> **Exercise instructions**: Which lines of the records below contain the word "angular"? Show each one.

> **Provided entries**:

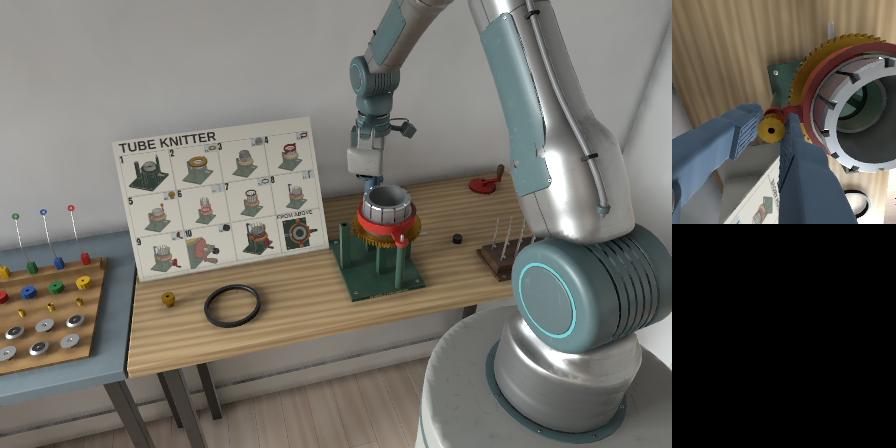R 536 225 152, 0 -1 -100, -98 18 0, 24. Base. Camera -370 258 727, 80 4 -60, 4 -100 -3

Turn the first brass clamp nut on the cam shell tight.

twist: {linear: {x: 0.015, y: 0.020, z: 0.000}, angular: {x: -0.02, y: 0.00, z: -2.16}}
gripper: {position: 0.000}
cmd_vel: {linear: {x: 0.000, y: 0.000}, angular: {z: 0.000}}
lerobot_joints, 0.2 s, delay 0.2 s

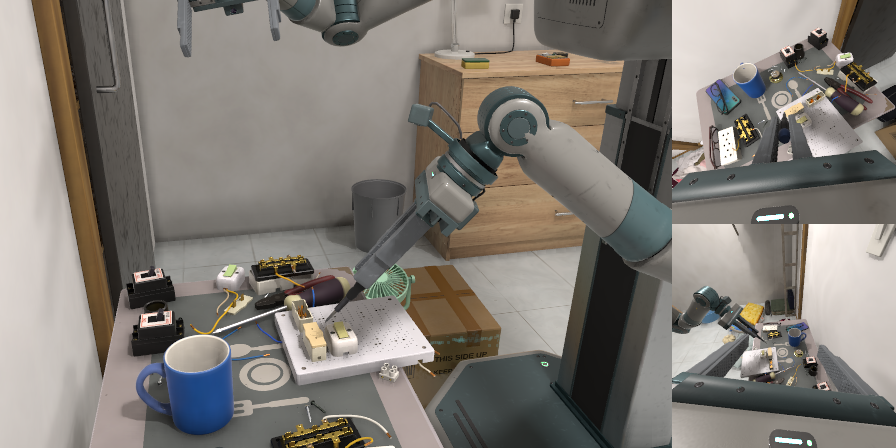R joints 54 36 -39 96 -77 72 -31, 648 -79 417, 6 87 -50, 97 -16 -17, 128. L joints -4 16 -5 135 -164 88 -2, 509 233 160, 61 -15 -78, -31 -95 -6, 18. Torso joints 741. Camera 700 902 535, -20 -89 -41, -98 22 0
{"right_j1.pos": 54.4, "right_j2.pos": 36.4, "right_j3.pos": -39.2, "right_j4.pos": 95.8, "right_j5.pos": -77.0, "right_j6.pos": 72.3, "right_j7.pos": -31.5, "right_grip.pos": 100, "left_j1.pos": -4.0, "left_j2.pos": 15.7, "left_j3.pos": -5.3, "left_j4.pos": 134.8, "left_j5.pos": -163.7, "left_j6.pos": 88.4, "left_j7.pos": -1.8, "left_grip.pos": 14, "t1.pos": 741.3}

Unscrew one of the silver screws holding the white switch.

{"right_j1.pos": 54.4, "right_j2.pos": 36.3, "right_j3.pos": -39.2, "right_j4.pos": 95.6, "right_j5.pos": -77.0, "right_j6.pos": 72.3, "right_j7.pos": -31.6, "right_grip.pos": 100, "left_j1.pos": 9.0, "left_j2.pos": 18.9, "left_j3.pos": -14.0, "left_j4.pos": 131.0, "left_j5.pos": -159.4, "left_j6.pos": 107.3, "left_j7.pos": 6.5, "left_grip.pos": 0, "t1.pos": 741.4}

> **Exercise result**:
twist: {linear: {x: 0.015, y: 0.020, z: 0.000}, angular: {x: -0.02, y: 0.00, z: -2.16}}
cmd_vel: {linear: {x: 0.000, y: 0.000}, angular: {z: 0.000}}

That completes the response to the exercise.